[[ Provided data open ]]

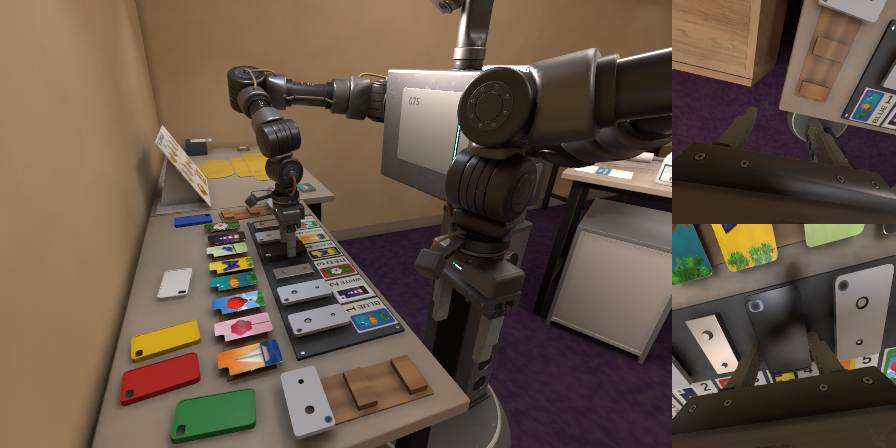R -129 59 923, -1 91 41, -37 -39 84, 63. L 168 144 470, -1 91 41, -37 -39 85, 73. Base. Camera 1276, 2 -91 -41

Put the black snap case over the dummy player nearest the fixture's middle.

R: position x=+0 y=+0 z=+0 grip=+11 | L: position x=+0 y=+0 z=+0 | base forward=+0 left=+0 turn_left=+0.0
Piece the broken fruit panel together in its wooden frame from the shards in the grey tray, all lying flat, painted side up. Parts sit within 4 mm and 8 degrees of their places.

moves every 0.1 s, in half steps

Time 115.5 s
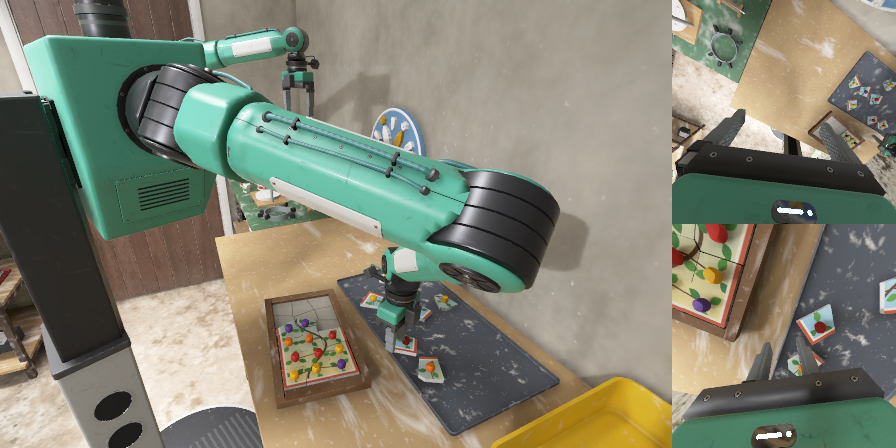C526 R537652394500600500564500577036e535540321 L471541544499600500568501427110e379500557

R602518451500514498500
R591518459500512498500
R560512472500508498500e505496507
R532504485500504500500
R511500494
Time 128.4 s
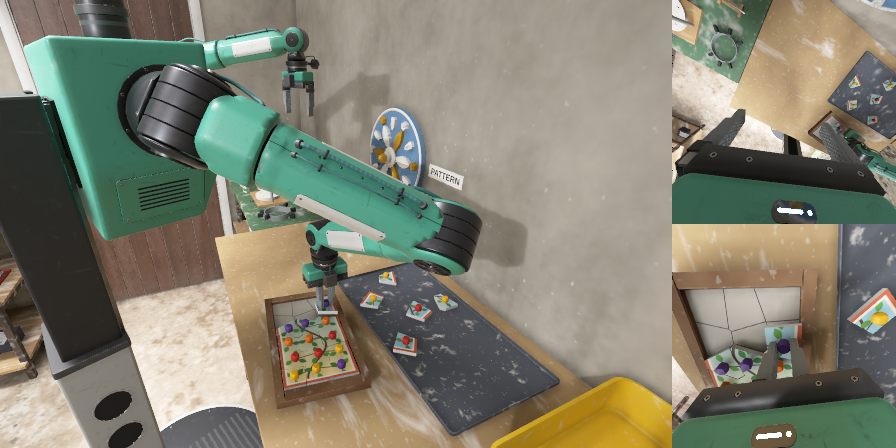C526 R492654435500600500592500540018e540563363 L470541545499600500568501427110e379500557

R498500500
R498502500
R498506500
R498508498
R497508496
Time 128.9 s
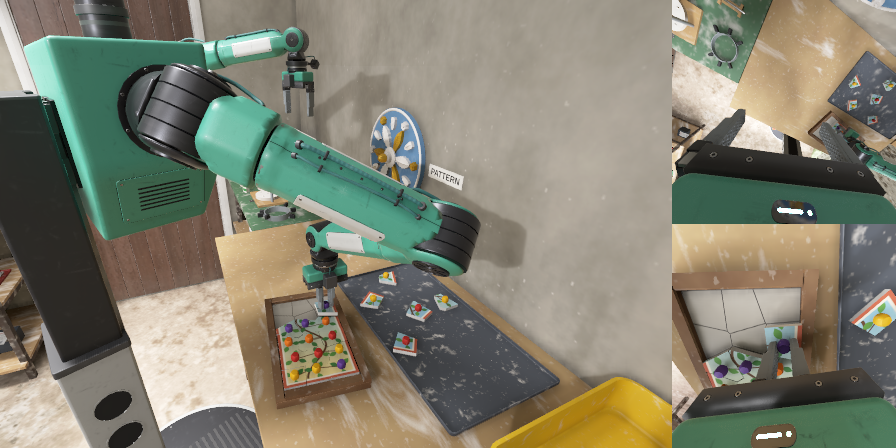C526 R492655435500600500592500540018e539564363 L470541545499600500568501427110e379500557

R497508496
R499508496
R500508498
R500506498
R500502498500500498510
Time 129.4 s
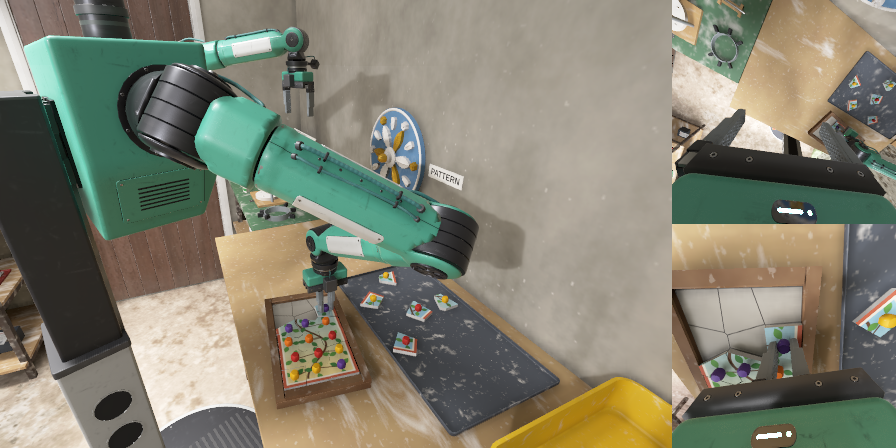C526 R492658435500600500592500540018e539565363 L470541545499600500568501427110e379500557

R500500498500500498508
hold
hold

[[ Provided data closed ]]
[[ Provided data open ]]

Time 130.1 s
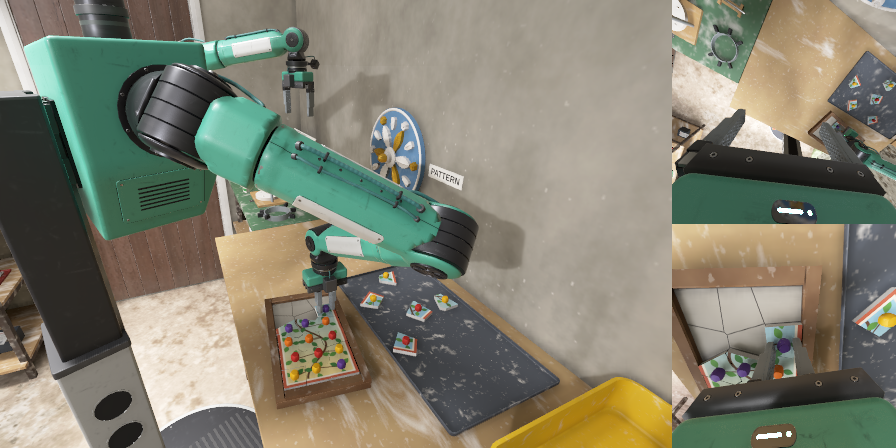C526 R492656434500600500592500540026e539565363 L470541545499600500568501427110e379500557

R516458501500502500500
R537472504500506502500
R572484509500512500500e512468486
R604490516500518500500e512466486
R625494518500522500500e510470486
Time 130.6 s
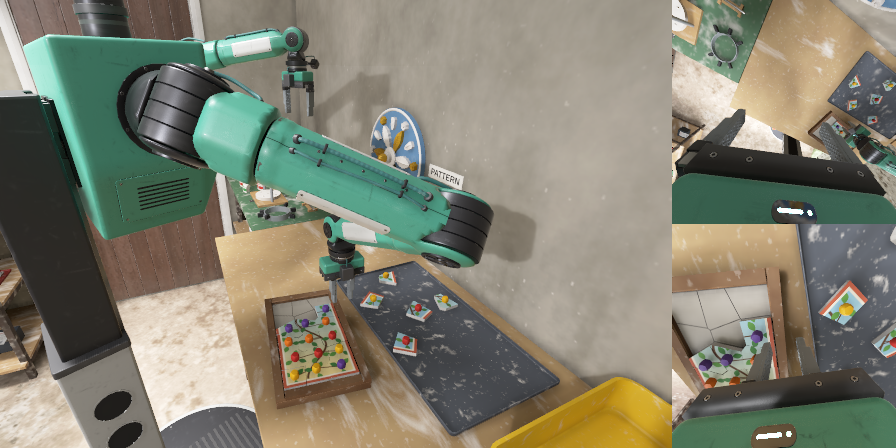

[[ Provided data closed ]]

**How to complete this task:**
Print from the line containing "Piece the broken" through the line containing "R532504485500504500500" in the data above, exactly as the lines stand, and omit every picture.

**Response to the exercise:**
Piece the broken fruit panel together in its wooden frame from the shards in the grey tray, all lying flat, painted side up. Parts sit within 4 mm and 8 degrees of their places.

moves every 0.1 s, in half steps

Time 115.5 s
C526 R537652394500600500564500577036e535540321 L471541544499600500568501427110e379500557

R602518451500514498500
R591518459500512498500
R560512472500508498500e505496507
R532504485500504500500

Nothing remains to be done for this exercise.